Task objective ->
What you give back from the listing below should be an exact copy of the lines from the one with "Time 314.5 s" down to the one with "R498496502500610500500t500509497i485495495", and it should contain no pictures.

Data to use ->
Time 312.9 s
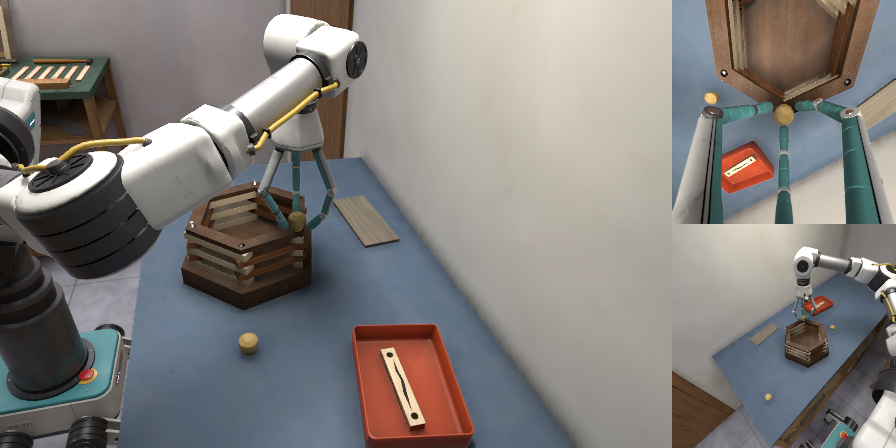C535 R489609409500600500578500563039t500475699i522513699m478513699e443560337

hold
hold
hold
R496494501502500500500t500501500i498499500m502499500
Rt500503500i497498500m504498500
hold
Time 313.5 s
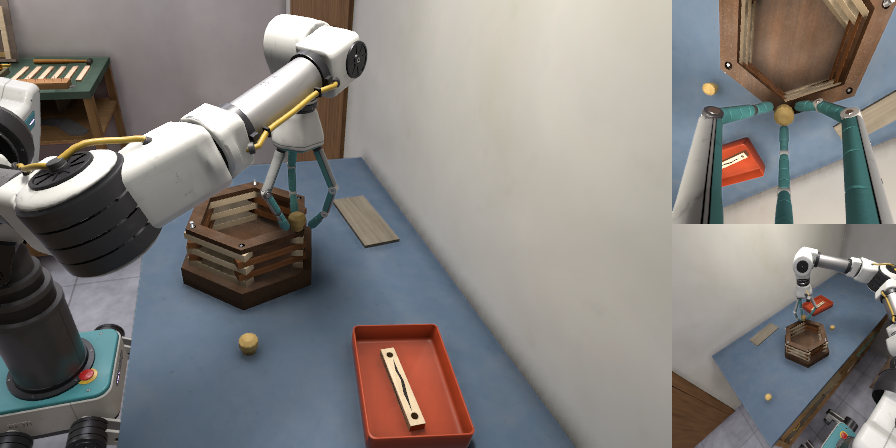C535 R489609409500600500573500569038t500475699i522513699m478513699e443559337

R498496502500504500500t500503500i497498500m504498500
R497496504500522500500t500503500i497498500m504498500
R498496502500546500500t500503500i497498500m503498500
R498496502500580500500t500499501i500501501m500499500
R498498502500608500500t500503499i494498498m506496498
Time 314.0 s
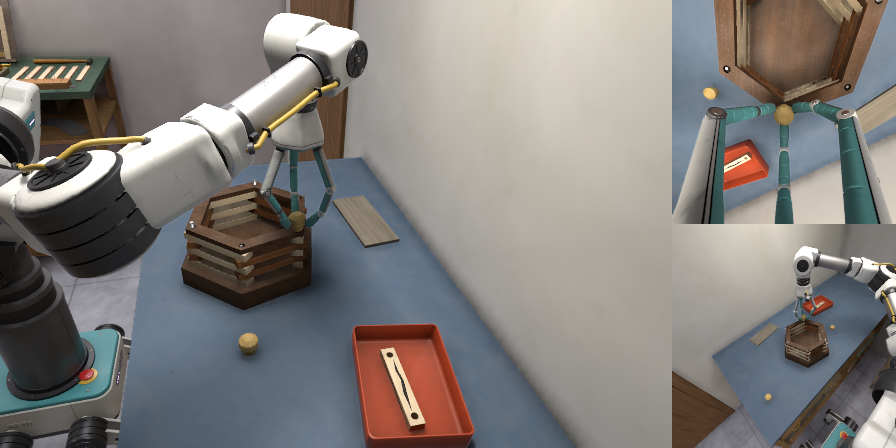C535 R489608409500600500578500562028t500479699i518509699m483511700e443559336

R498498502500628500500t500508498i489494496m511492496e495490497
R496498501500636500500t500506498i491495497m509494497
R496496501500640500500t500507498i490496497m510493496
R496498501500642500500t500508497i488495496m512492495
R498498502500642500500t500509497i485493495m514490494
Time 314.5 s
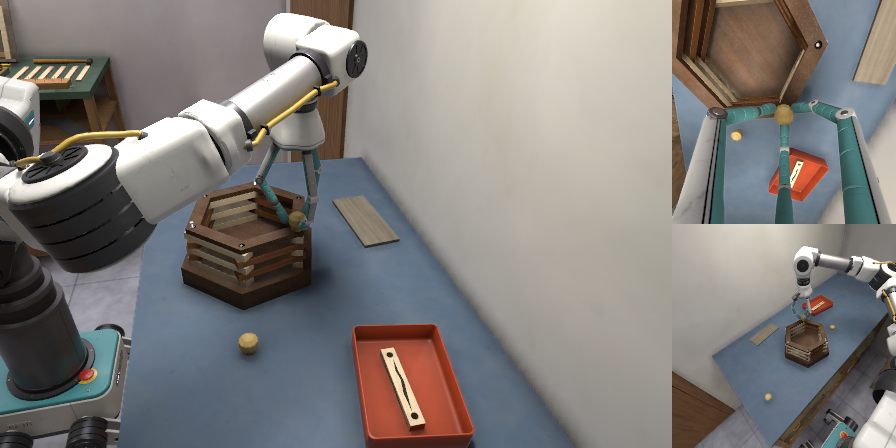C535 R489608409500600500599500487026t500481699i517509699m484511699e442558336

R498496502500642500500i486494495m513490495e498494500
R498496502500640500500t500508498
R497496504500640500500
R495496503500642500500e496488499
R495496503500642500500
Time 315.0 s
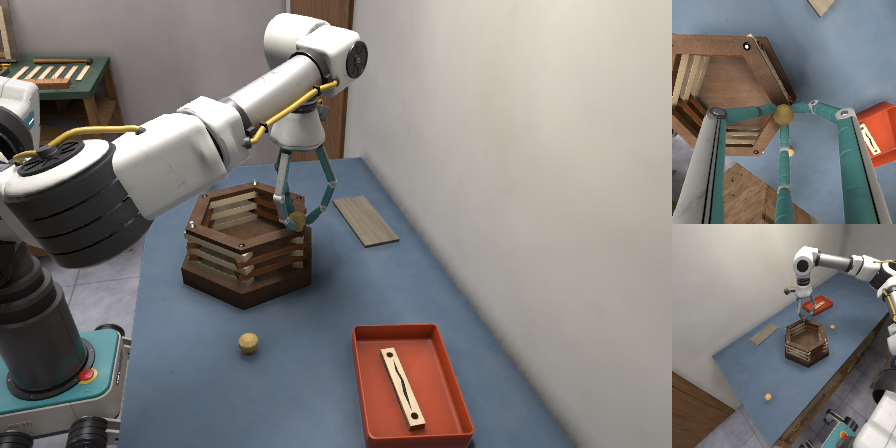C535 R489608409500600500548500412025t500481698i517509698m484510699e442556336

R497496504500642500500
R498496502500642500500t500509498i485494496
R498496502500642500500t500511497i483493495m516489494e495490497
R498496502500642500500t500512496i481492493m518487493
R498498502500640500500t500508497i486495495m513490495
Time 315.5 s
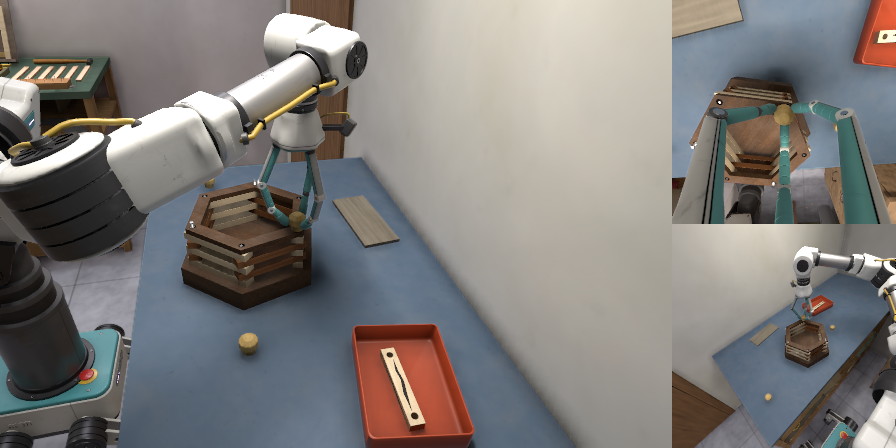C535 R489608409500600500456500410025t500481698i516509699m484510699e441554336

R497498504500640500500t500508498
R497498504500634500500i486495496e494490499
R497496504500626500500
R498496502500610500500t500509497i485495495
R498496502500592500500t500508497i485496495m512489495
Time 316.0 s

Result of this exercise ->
Time 314.5 s
C535 R489608409500600500599500487026t500481699i517509699m484511699e442558336

R498496502500642500500i486494495m513490495e498494500
R498496502500640500500t500508498
R497496504500640500500
R495496503500642500500e496488499
R495496503500642500500
Time 315.0 s
C535 R489608409500600500548500412025t500481698i517509698m484510699e442556336

R497496504500642500500
R498496502500642500500t500509498i485494496
R498496502500642500500t500511497i483493495m516489494e495490497
R498496502500642500500t500512496i481492493m518487493
R498498502500640500500t500508497i486495495m513490495
Time 315.5 s
C535 R489608409500600500456500410025t500481698i516509699m484510699e441554336

R497498504500640500500t500508498
R497498504500634500500i486495496e494490499
R497496504500626500500
R498496502500610500500t500509497i485495495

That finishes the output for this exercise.